The transition to ZK-based settlement does not eliminate MEV entirely but changes its nature. Extractors now focus on "post-execution" MEV, such as arbitrage opportunities that arise after the ZK-proof is verified and the state is updated. This requires a different set of tools and faster execution layers, shifting the competition from prediction to reaction. As ZK-rollups become more mainstream, the industry is likely to see a decline in predatory mempool strategies and a rise in more complex, infrastructure-dependent MEV models.
The shift from prediction to reaction
The obscuring of transaction data forces a strategic pivot in MEV extraction. In the past, bots could predict profits by analyzing pending transactions. Now, they must react to the final state. This reduces the window of opportunity for traditional attacks and raises the barrier to entry for new extractors who lack the computational resources to simulate ZK-proof verification in real-time.
This change aligns with broader regulatory goals of reducing market manipulation. By making it harder to exploit pending transactions, ZK-rollups contribute to a more stable trading environment. However, it also means that MEV extraction becomes more technical and less accessible, potentially centralizing power among a few large players who can afford the necessary infrastructure.
Community reactions to MEV censorship
The Ethereum community has closely tracked the tension between transaction inclusion and censorship resistance, particularly as MEV-Boost relays gain prominence. Discussions on platforms like Reddit highlight the practical implications of OFAC-compliant blocks, with users noting improvements in non-compliant block ratios following the open-sourcing of MEV relays. This sentiment reflects a broader concern about the centralization of block-building power and its impact on network neutrality.
Developer and researcher perspectives
Key figures in the Ethereum ecosystem have voiced concerns about the bottleneck that MEV creates for censorship resistance. The debate often centers on the trade-offs between efficiency and decentralization, with some arguing that current MEV extraction mechanisms undermine the foundational principles of the network. These discussions are critical for understanding the long-term viability of MEV-Boost and similar technologies.
The ongoing dialogue within the community underscores the need for transparent and decentralized solutions to MEV extraction.
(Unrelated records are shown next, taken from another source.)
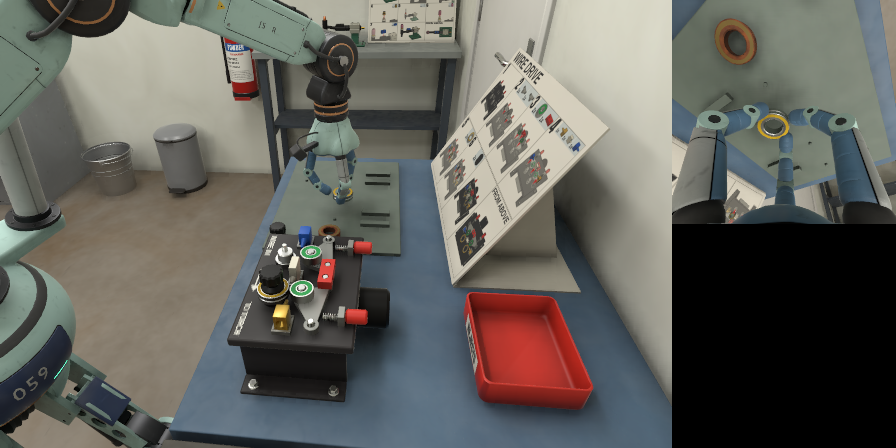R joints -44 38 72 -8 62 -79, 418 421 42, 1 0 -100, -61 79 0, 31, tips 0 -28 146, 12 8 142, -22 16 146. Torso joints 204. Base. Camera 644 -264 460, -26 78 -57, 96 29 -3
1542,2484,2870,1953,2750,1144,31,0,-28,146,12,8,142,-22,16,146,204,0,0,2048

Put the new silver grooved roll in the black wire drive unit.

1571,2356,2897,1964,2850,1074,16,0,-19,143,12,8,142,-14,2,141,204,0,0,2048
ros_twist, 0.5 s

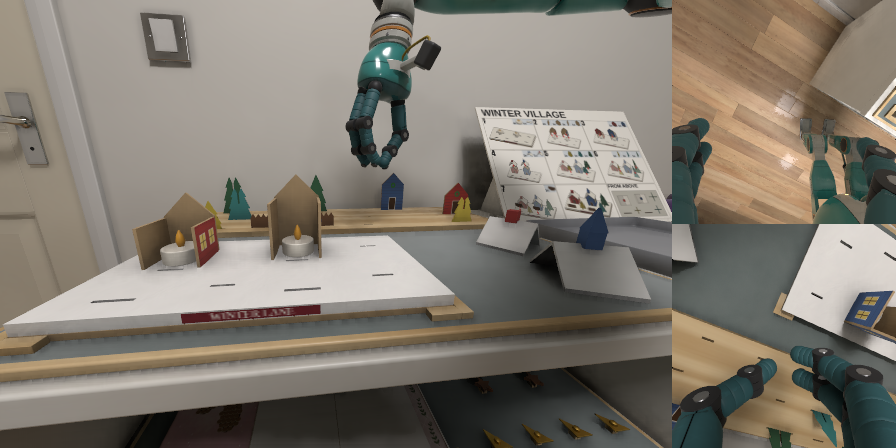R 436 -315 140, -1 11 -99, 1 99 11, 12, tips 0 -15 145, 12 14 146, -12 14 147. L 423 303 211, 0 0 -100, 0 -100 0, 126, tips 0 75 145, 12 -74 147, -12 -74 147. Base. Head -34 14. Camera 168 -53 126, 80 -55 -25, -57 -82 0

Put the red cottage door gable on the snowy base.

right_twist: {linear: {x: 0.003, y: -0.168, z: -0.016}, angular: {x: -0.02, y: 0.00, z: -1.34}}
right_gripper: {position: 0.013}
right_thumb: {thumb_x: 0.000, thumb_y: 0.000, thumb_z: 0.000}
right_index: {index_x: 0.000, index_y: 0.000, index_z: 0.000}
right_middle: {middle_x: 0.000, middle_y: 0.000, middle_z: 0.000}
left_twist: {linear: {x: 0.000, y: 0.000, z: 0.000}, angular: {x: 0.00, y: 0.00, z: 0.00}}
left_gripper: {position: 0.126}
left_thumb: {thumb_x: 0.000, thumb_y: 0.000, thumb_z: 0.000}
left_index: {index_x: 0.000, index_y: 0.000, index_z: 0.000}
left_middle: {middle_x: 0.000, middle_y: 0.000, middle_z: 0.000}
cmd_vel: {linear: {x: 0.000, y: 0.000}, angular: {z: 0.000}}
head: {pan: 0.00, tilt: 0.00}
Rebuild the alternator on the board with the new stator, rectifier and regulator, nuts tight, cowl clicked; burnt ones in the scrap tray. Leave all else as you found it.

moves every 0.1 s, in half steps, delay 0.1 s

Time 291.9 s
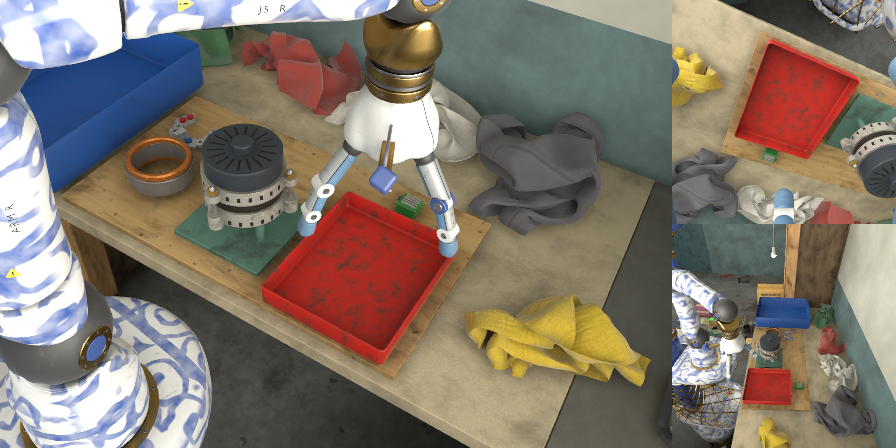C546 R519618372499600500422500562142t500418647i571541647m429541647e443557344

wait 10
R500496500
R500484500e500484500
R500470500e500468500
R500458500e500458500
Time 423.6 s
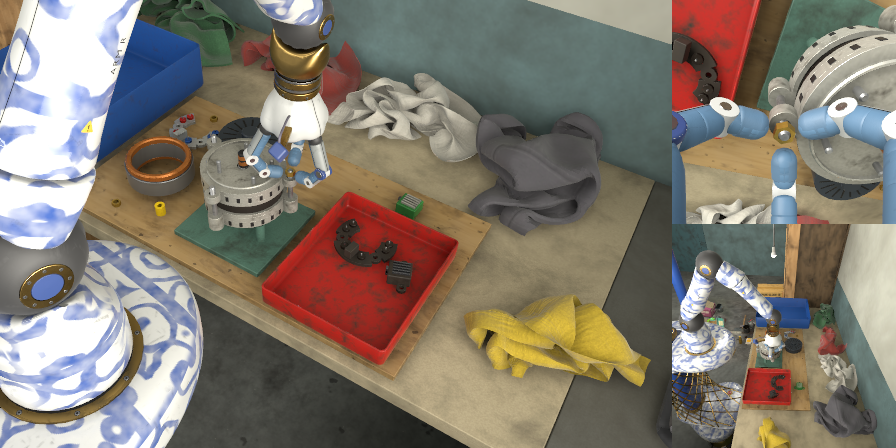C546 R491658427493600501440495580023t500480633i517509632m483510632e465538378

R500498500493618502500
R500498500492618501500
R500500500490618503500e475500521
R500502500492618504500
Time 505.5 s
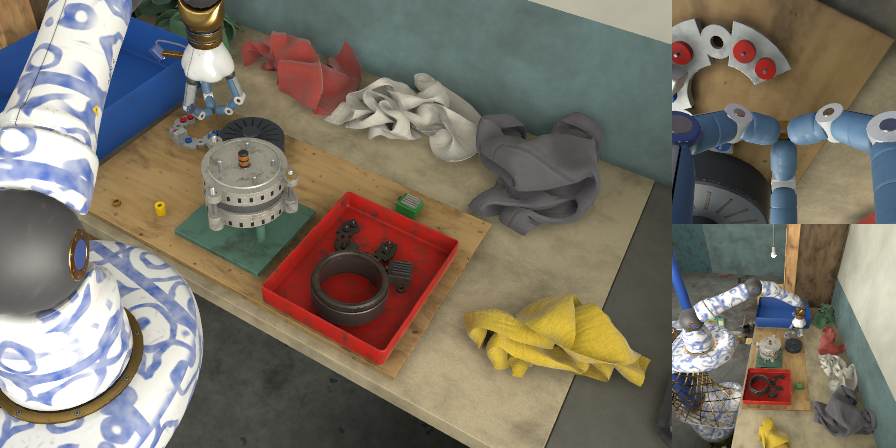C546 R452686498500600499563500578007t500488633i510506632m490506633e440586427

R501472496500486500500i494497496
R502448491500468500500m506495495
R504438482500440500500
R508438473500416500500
As the ecosystem evolves, the focus remains on balancing efficiency with the core values of censorship resistance and decentralization.
Adjust your MEV watch strategy
Relay selection remains the primary defense against censorship. Validators should monitor MEV Watch daily to identify relays with high censoring rates or unstable uptime. Prioritizing relays with transparent audit logs and consistent block production reduces the risk of missing slots. Use the MEV-Boost leaderboards to diversify your relay set, ensuring no single provider controls a majority of your traffic.
Integrate ZK-aware strategies to mitigate extraction risks. As noted in 2026 ecosystem analyses, Flashbots SUAVE and similar privacy-focused protocols are shifting how MEV is extracted and redistributed. Validators can reduce exposure to front-running by routing transactions through these newer, privacy-preserving channels where available.
Adopt a multi-layered monitoring approach. Combine real-time alerts from MEV Watch with historical data analysis to spot patterns in censoring behavior. This allows you to preemptively switch relays before a blackout occurs, maintaining steady block production.
Frequently asked questions about MEV Watch
The separation of validation and block building through MEV-Boost has become a standard practice for Ethereum validators seeking to mitigate censorship risk. MEV Watch provides the necessary data to verify that relays are operating transparently, offering a clear view into who is building blocks and under what conditions.